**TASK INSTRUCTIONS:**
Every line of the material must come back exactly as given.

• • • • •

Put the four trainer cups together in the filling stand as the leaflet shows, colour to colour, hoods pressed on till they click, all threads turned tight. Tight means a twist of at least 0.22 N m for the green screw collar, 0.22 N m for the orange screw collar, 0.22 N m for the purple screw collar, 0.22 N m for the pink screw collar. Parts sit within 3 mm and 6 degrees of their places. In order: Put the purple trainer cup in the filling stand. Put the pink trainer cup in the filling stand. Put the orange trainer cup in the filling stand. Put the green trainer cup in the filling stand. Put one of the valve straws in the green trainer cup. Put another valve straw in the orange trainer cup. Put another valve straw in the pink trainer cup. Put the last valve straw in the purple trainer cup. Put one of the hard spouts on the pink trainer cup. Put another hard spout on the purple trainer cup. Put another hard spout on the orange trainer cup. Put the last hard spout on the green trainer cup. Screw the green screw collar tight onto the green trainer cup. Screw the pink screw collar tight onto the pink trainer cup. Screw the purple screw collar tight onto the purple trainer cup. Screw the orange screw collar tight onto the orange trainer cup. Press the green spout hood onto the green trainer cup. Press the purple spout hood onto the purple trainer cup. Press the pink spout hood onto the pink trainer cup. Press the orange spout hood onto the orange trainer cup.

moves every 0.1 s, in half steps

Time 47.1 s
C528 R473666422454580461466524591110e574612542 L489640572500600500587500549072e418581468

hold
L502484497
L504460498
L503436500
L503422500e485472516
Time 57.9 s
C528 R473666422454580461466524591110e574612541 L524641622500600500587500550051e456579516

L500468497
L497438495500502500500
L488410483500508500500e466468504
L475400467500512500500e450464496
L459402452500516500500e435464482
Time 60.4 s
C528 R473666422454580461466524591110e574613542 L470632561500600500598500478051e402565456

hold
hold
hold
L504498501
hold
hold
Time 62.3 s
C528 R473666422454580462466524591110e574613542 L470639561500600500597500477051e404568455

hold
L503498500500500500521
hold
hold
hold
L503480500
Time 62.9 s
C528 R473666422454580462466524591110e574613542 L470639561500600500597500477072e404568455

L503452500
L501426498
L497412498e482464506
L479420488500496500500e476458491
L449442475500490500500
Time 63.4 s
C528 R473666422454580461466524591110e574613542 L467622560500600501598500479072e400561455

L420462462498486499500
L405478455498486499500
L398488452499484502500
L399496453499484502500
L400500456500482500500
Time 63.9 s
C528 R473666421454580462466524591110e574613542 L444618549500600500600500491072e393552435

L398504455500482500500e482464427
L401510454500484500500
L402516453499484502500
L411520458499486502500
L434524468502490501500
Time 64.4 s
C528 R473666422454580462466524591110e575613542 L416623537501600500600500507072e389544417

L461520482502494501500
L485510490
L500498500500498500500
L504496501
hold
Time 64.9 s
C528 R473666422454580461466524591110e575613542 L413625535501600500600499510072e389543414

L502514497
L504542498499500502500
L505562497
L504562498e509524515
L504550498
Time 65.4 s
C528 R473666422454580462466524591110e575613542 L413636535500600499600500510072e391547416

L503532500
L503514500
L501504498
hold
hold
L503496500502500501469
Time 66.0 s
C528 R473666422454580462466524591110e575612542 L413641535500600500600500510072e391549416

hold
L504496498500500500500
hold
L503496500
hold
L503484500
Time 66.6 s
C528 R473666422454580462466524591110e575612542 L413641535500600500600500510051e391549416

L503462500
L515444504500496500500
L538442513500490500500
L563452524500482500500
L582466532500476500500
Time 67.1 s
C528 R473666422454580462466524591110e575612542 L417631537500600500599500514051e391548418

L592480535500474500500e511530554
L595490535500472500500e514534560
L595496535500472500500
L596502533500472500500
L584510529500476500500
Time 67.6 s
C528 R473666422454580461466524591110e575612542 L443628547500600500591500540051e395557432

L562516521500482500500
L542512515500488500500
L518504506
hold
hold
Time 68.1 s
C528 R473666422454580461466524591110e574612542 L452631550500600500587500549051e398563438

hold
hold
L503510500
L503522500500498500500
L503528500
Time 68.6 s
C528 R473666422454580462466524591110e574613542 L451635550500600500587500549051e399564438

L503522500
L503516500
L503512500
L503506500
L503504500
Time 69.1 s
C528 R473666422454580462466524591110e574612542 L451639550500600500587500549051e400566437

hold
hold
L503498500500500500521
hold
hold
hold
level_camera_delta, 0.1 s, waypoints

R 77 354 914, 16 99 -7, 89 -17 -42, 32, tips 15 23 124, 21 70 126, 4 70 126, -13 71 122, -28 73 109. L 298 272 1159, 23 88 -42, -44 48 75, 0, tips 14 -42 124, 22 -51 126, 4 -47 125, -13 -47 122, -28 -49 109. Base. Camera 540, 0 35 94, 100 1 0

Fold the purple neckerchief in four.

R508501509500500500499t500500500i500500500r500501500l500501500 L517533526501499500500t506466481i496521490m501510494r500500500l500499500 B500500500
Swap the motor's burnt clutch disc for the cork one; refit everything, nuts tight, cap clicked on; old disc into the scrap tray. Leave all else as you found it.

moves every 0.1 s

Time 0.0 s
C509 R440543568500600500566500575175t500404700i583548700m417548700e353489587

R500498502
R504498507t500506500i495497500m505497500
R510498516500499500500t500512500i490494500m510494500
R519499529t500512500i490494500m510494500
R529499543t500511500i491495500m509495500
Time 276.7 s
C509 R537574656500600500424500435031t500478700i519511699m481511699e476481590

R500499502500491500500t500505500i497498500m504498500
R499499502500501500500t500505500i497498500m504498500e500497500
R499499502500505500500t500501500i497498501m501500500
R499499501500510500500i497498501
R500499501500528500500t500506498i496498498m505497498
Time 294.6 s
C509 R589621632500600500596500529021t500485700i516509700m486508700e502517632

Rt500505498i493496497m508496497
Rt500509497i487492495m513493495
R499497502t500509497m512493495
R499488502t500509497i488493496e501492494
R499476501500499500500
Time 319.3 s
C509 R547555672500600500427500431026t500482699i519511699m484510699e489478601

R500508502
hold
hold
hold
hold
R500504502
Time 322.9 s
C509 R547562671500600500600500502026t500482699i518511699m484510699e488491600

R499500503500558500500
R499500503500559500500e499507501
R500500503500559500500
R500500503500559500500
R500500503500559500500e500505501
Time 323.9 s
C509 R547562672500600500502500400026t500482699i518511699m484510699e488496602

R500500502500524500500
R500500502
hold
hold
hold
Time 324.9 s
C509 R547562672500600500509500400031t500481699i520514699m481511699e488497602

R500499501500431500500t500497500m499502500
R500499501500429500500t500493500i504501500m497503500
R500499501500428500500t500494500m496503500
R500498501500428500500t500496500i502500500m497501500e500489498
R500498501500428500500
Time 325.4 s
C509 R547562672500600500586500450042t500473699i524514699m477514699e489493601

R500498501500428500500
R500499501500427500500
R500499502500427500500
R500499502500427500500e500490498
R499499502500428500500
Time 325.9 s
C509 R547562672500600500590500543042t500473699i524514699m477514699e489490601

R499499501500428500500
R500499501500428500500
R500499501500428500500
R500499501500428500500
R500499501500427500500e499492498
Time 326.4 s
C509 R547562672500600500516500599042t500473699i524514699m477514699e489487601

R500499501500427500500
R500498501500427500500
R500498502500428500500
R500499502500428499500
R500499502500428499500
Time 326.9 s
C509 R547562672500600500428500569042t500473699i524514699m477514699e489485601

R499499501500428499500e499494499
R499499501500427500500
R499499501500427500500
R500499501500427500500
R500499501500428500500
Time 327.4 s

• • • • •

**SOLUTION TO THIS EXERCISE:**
Put the four trainer cups together in the filling stand as the leaflet shows, colour to colour, hoods pressed on till they click, all threads turned tight. Tight means a twist of at least 0.22 N m for the green screw collar, 0.22 N m for the orange screw collar, 0.22 N m for the purple screw collar, 0.22 N m for the pink screw collar. Parts sit within 3 mm and 6 degrees of their places. In order: Put the purple trainer cup in the filling stand. Put the pink trainer cup in the filling stand. Put the orange trainer cup in the filling stand. Put the green trainer cup in the filling stand. Put one of the valve straws in the green trainer cup. Put another valve straw in the orange trainer cup. Put another valve straw in the pink trainer cup. Put the last valve straw in the purple trainer cup. Put one of the hard spouts on the pink trainer cup. Put another hard spout on the purple trainer cup. Put another hard spout on the orange trainer cup. Put the last hard spout on the green trainer cup. Screw the green screw collar tight onto the green trainer cup. Screw the pink screw collar tight onto the pink trainer cup. Screw the purple screw collar tight onto the purple trainer cup. Screw the orange screw collar tight onto the orange trainer cup. Press the green spout hood onto the green trainer cup. Press the purple spout hood onto the purple trainer cup. Press the pink spout hood onto the pink trainer cup. Press the orange spout hood onto the orange trainer cup.

moves every 0.1 s, in half steps

Time 47.1 s
C528 R473666422454580461466524591110e574612542 L489640572500600500587500549072e418581468

hold
L502484497
L504460498
L503436500
L503422500e485472516
Time 57.9 s
C528 R473666422454580461466524591110e574612541 L524641622500600500587500550051e456579516

L500468497
L497438495500502500500
L488410483500508500500e466468504
L475400467500512500500e450464496
L459402452500516500500e435464482
Time 60.4 s
C528 R473666422454580461466524591110e574613542 L470632561500600500598500478051e402565456

hold
hold
hold
L504498501
hold
hold
Time 62.3 s
C528 R473666422454580462466524591110e574613542 L470639561500600500597500477051e404568455

hold
L503498500500500500521
hold
hold
hold
L503480500
Time 62.9 s
C528 R473666422454580462466524591110e574613542 L470639561500600500597500477072e404568455

L503452500
L501426498
L497412498e482464506
L479420488500496500500e476458491
L449442475500490500500
Time 63.4 s
C528 R473666422454580461466524591110e574613542 L467622560500600501598500479072e400561455

L420462462498486499500
L405478455498486499500
L398488452499484502500
L399496453499484502500
L400500456500482500500
Time 63.9 s
C528 R473666421454580462466524591110e574613542 L444618549500600500600500491072e393552435

L398504455500482500500e482464427
L401510454500484500500
L402516453499484502500
L411520458499486502500
L434524468502490501500
Time 64.4 s
C528 R473666422454580462466524591110e575613542 L416623537501600500600500507072e389544417

L461520482502494501500
L485510490
L500498500500498500500
L504496501
hold
Time 64.9 s
C528 R473666422454580461466524591110e575613542 L413625535501600500600499510072e389543414

L502514497
L504542498499500502500
L505562497
L504562498e509524515
L504550498
Time 65.4 s
C528 R473666422454580462466524591110e575613542 L413636535500600499600500510072e391547416

L503532500
L503514500
L501504498
hold
hold
L503496500502500501469
Time 66.0 s
C528 R473666422454580462466524591110e575612542 L413641535500600500600500510072e391549416

hold
L504496498500500500500
hold
L503496500
hold
L503484500
Time 66.6 s
C528 R473666422454580462466524591110e575612542 L413641535500600500600500510051e391549416

L503462500
L515444504500496500500
L538442513500490500500
L563452524500482500500
L582466532500476500500
Time 67.1 s
C528 R473666422454580462466524591110e575612542 L417631537500600500599500514051e391548418

L592480535500474500500e511530554
L595490535500472500500e514534560
L595496535500472500500
L596502533500472500500
L584510529500476500500
Time 67.6 s
C528 R473666422454580461466524591110e575612542 L443628547500600500591500540051e395557432

L562516521500482500500
L542512515500488500500
L518504506
hold
hold
Time 68.1 s
C528 R473666422454580461466524591110e574612542 L452631550500600500587500549051e398563438

hold
hold
L503510500
L503522500500498500500
L503528500
Time 68.6 s
C528 R473666422454580462466524591110e574613542 L451635550500600500587500549051e399564438

L503522500
L503516500
L503512500
L503506500
L503504500
Time 69.1 s
C528 R473666422454580462466524591110e574612542 L451639550500600500587500549051e400566437

hold
hold
L503498500500500500521
hold
hold
hold
level_camera_delta, 0.1 s, waypoints

R 77 354 914, 16 99 -7, 89 -17 -42, 32, tips 15 23 124, 21 70 126, 4 70 126, -13 71 122, -28 73 109. L 298 272 1159, 23 88 -42, -44 48 75, 0, tips 14 -42 124, 22 -51 126, 4 -47 125, -13 -47 122, -28 -49 109. Base. Camera 540, 0 35 94, 100 1 0

Fold the purple neckerchief in four.

R508501509500500500499t500500500i500500500r500501500l500501500 L517533526501499500500t506466481i496521490m501510494r500500500l500499500 B500500500
Swap the motor's burnt clutch disc for the cork one; refit everything, nuts tight, cap clicked on; old disc into the scrap tray. Leave all else as you found it.

moves every 0.1 s

Time 0.0 s
C509 R440543568500600500566500575175t500404700i583548700m417548700e353489587

R500498502
R504498507t500506500i495497500m505497500
R510498516500499500500t500512500i490494500m510494500
R519499529t500512500i490494500m510494500
R529499543t500511500i491495500m509495500
Time 276.7 s
C509 R537574656500600500424500435031t500478700i519511699m481511699e476481590

R500499502500491500500t500505500i497498500m504498500
R499499502500501500500t500505500i497498500m504498500e500497500
R499499502500505500500t500501500i497498501m501500500
R499499501500510500500i497498501
R500499501500528500500t500506498i496498498m505497498
Time 294.6 s
C509 R589621632500600500596500529021t500485700i516509700m486508700e502517632

Rt500505498i493496497m508496497
Rt500509497i487492495m513493495
R499497502t500509497m512493495
R499488502t500509497i488493496e501492494
R499476501500499500500
Time 319.3 s
C509 R547555672500600500427500431026t500482699i519511699m484510699e489478601

R500508502
hold
hold
hold
hold
R500504502
Time 322.9 s
C509 R547562671500600500600500502026t500482699i518511699m484510699e488491600

R499500503500558500500
R499500503500559500500e499507501
R500500503500559500500
R500500503500559500500
R500500503500559500500e500505501
Time 323.9 s
C509 R547562672500600500502500400026t500482699i518511699m484510699e488496602

R500500502500524500500
R500500502
hold
hold
hold
Time 324.9 s
C509 R547562672500600500509500400031t500481699i520514699m481511699e488497602

R500499501500431500500t500497500m499502500
R500499501500429500500t500493500i504501500m497503500
R500499501500428500500t500494500m496503500
R500498501500428500500t500496500i502500500m497501500e500489498
R500498501500428500500
Time 325.4 s
C509 R547562672500600500586500450042t500473699i524514699m477514699e489493601

R500498501500428500500
R500499501500427500500
R500499502500427500500
R500499502500427500500e500490498
R499499502500428500500
Time 325.9 s
C509 R547562672500600500590500543042t500473699i524514699m477514699e489490601

R499499501500428500500
R500499501500428500500
R500499501500428500500
R500499501500428500500
R500499501500427500500e499492498
Time 326.4 s
C509 R547562672500600500516500599042t500473699i524514699m477514699e489487601

R500499501500427500500
R500498501500427500500
R500498502500428500500
R500499502500428499500
R500499502500428499500
Time 326.9 s
C509 R547562672500600500428500569042t500473699i524514699m477514699e489485601

R499499501500428499500e499494499
R499499501500427500500
R499499501500427500500
R500499501500427500500
R500499501500428500500
Time 327.4 s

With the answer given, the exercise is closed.